Sewing relations: communing through the medium of buttons

Some of my gran’s button boxes

For the sewing type, sorting through a button tin brings an absurd amount of joy. To be fair, we’d take anyone’s button tin – but if the tin belongs to someone we love and admire, then all the better.

Most of us have fond memories of pawing through our mother or grandmother’s button collection. The container du jour being an extremely old biscuit or sweet tin, the rustier the better.

My mum’s buttons were in such a tin: a large round affair that had once, in its biscuit heyday, been red, but had since been scratched to metallic base. I spent many happy hours perusing and coveting her collection – gloriously unsorted as it was. You would be lucky to find so much as a pair, but this never detracted from its wonder.

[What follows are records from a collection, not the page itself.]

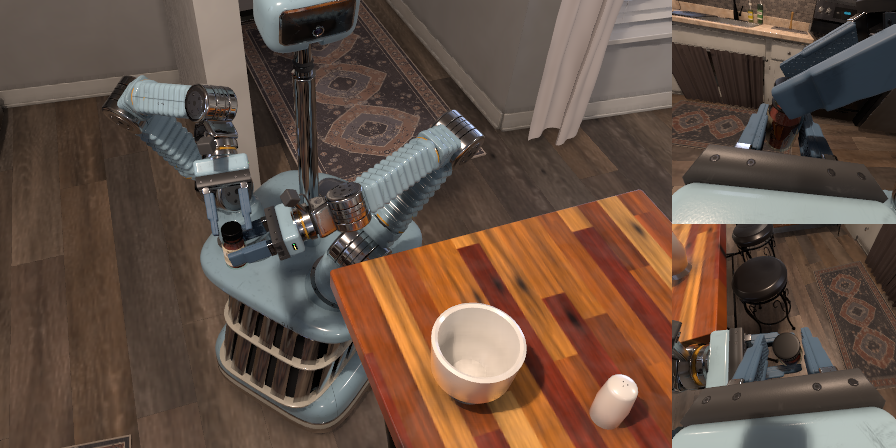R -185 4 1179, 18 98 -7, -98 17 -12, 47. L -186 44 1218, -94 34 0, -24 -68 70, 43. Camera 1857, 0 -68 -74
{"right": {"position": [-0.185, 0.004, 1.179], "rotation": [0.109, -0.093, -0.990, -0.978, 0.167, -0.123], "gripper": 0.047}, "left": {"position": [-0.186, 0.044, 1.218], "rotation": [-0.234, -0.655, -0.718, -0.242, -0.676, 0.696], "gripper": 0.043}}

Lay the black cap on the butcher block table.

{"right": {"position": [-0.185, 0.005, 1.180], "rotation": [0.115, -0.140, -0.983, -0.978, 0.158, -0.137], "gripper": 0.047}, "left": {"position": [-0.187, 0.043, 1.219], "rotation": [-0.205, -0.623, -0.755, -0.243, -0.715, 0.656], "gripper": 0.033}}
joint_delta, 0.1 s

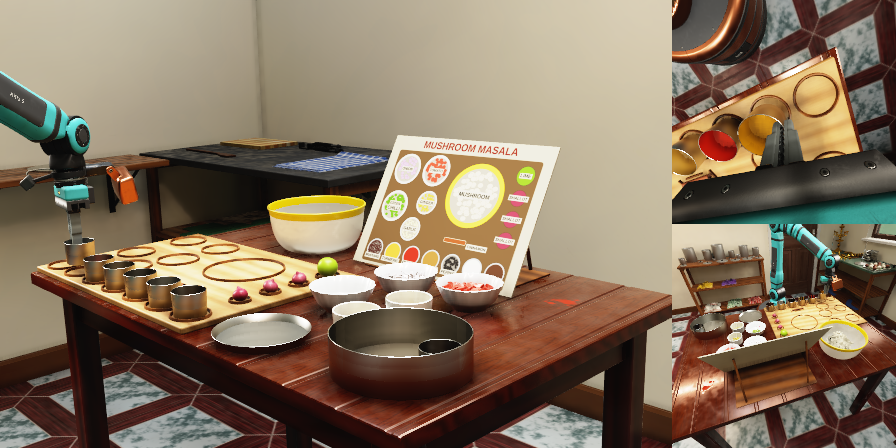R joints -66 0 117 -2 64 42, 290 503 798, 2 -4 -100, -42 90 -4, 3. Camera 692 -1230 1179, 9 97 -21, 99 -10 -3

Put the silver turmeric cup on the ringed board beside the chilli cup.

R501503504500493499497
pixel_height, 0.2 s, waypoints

Recently I asked after the tin; my mum doesn’t know where it went. It’s not like any of us were stuck for buttons, so its disappearance was never much mourned – until now, that is, when a recent flurry of button chat created a sudden and desperate urge to feel it in my hands and look upon its magical contents once again.

Button boon

Last week, perhaps prompted by my tin enquiry, my mum mentioned she had a few surplus sewing notions for me – if I was interested. Well, ask a silly question. I told her I would happily take them, whatever they might be, and thought no more about it.

A few days later my husband returned home from a routine family delivery round with a bag. A sack, to be precise. It was stuffed with ribbons, braids and boxes upon boxes of buttons.

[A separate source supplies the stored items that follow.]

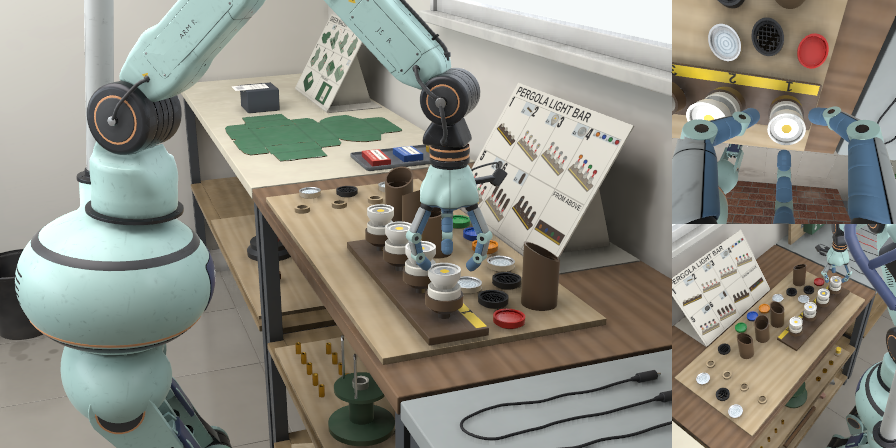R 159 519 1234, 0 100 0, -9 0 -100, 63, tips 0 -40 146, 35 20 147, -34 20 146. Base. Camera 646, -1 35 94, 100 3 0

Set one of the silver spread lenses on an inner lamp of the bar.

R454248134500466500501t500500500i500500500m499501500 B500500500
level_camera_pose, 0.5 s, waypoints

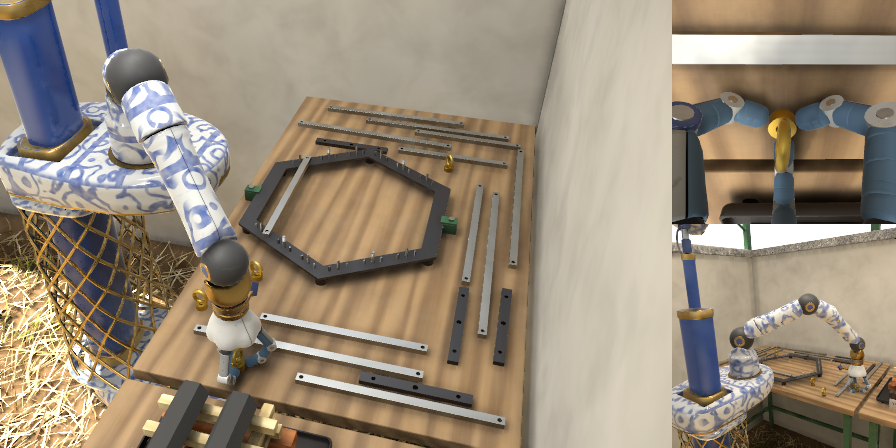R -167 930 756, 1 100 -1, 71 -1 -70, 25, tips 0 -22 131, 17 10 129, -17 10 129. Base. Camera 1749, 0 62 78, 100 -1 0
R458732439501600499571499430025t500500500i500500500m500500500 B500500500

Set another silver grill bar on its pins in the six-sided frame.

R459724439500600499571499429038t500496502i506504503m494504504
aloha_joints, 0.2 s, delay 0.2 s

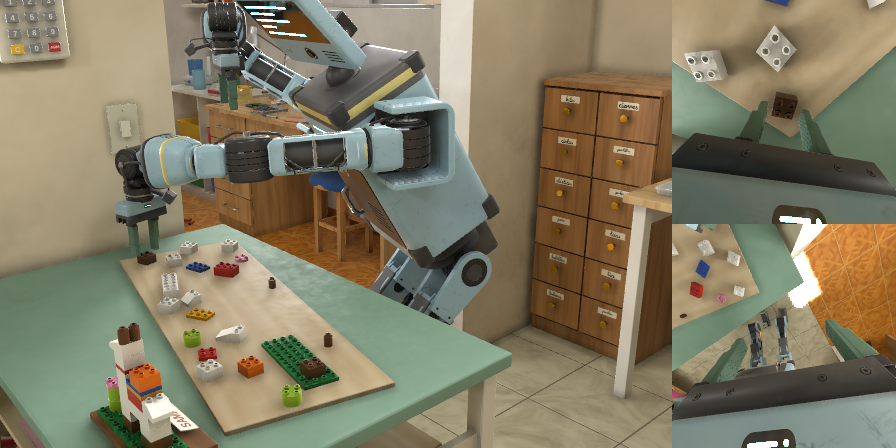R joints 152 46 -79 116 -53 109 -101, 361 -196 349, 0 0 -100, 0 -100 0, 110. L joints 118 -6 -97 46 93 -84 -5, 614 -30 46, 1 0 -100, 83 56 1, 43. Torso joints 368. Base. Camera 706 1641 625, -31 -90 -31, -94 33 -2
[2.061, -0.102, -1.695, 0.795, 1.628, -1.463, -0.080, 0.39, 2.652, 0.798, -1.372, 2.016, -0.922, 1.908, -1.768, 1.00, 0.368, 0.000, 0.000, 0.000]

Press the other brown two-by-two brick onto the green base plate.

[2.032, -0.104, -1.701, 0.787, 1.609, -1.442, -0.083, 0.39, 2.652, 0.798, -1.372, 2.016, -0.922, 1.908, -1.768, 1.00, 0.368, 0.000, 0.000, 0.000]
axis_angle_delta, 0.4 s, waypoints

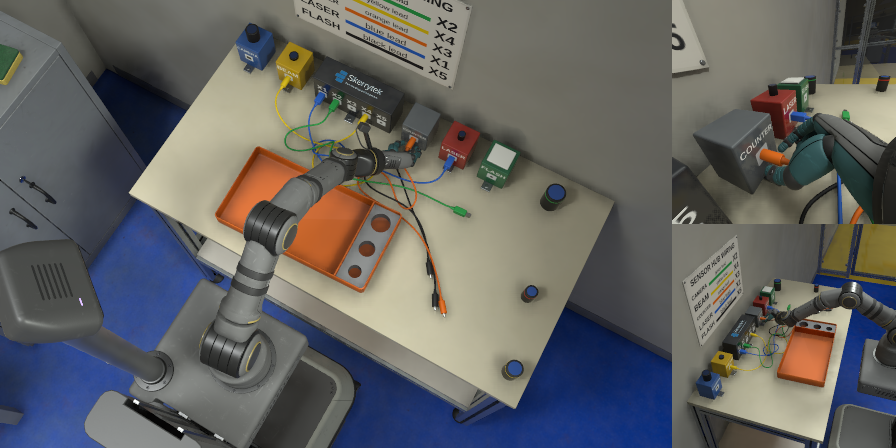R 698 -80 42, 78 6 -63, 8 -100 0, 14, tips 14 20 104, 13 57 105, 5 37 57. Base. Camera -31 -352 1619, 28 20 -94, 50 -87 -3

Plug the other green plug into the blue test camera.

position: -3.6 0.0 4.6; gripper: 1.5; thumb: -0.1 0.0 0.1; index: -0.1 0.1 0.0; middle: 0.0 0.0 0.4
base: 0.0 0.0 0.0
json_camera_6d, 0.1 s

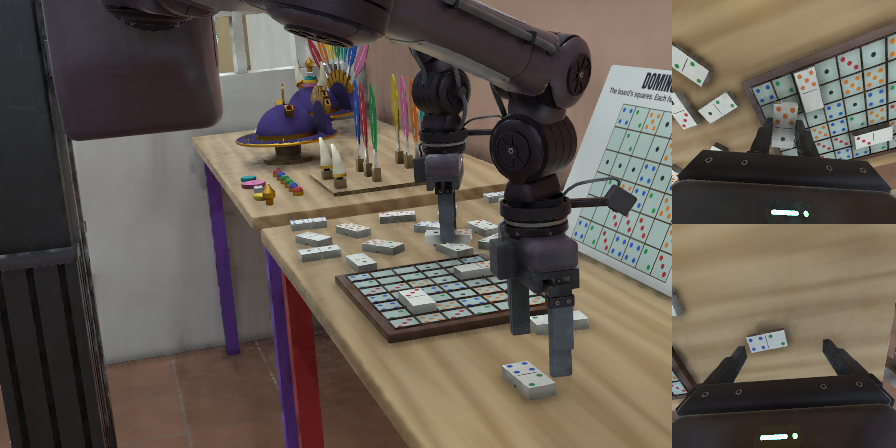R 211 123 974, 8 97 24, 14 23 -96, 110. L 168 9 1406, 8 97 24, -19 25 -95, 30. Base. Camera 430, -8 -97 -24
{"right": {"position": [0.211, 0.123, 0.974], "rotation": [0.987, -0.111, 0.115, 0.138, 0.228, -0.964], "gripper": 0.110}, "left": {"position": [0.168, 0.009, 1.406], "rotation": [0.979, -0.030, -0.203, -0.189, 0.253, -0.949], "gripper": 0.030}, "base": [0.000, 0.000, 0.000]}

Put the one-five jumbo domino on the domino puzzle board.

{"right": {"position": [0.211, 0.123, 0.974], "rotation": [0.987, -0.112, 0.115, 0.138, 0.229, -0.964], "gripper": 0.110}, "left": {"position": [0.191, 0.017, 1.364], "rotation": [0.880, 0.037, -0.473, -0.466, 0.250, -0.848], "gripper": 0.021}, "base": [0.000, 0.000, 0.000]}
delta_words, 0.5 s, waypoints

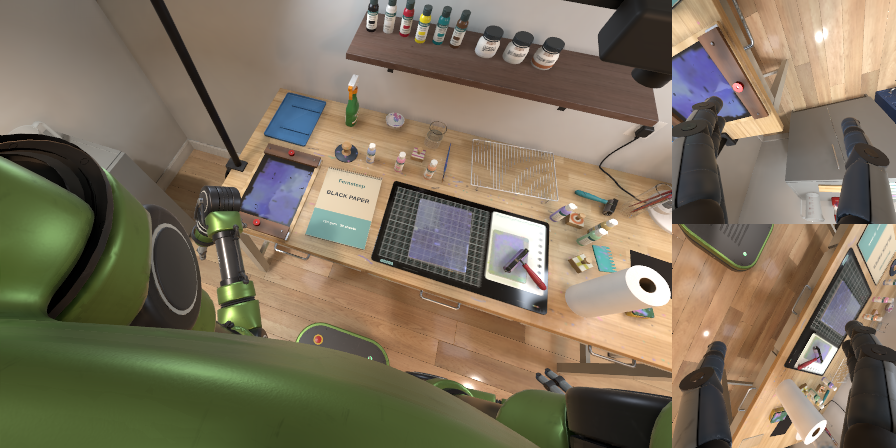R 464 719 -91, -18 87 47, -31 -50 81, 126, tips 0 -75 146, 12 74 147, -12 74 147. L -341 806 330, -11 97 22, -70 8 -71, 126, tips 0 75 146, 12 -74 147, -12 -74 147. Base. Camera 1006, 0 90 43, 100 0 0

Saturday afternoon with the Love to Sew podcast, strong tea, and a good old sort out (my spot is the bald patch, top left)

I may have alluded in the past to my handsome button collection. But now, I think it’s fair to say, I will not have to buy another button for the rest of my life. Financial independence in button-form – now I can retire!

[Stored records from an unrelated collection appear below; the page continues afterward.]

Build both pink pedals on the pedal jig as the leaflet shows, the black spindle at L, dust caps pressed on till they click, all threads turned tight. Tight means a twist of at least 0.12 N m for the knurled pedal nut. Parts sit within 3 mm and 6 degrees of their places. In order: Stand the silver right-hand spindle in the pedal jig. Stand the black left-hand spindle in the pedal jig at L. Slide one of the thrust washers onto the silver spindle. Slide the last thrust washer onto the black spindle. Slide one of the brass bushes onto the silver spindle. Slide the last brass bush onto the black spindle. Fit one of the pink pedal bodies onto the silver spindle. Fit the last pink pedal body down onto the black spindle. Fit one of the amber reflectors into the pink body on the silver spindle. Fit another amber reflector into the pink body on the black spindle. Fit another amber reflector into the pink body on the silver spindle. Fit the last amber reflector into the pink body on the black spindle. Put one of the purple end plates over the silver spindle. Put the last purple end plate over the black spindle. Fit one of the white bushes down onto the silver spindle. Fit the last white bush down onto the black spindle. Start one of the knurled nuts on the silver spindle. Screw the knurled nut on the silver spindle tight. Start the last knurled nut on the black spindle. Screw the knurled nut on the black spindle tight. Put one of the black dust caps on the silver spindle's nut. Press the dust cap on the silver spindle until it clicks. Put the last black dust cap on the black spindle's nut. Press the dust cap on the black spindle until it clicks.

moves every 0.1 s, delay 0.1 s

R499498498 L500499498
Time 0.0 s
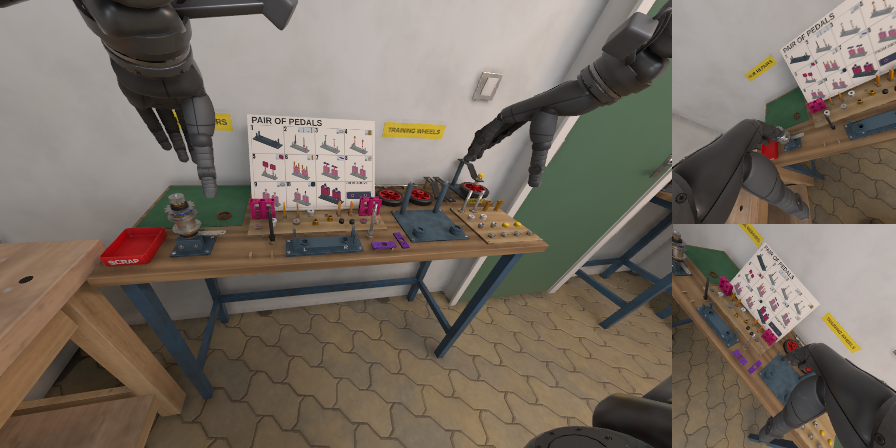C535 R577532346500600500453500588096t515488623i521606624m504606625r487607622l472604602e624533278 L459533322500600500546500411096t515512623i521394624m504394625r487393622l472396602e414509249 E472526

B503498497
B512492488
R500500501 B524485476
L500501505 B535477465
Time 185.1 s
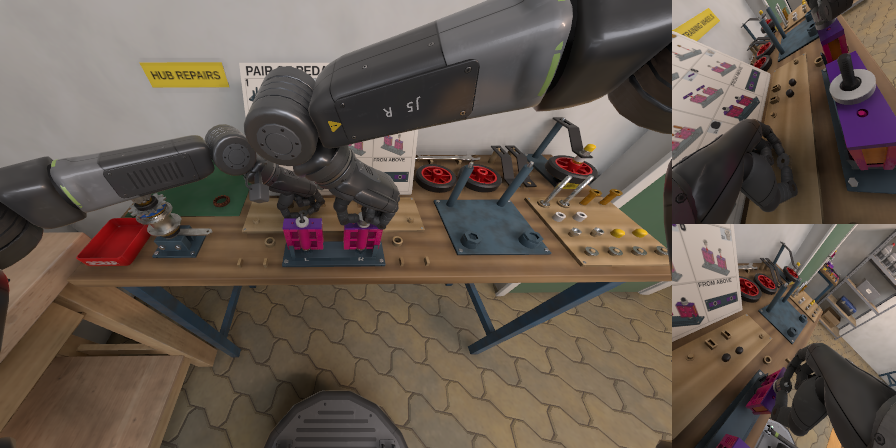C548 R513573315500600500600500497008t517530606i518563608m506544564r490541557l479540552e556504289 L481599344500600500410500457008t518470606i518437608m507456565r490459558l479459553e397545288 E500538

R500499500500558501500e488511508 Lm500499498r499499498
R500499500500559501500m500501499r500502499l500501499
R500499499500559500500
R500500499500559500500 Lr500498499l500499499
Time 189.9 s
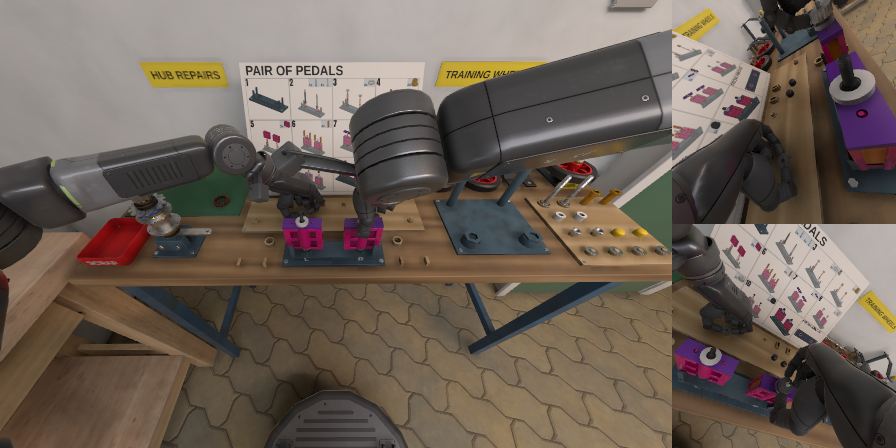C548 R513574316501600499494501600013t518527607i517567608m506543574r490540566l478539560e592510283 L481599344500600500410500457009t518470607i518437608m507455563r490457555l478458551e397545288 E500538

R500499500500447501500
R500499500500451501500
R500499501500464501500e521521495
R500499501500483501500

OK, maybe not. Although, if you have heard of FIRE, then might I suggest we mere mortals start a sewing equivalent? I’ve coined it, rather snazzily, BIRN: Button Independence = Retire? Never!

I’ve seen enough ‘haul’ videos on YouTube to know that flaunting my fortunately-acquired wares could be misinterpreted as gloating. So, as chuffed as I am with my bits and bobs, I wanted to talk about something a little more wonderful than simply LOOK AT ALL THIS WOT I GOT! Although, do look: it’s a rather lovely miscellany.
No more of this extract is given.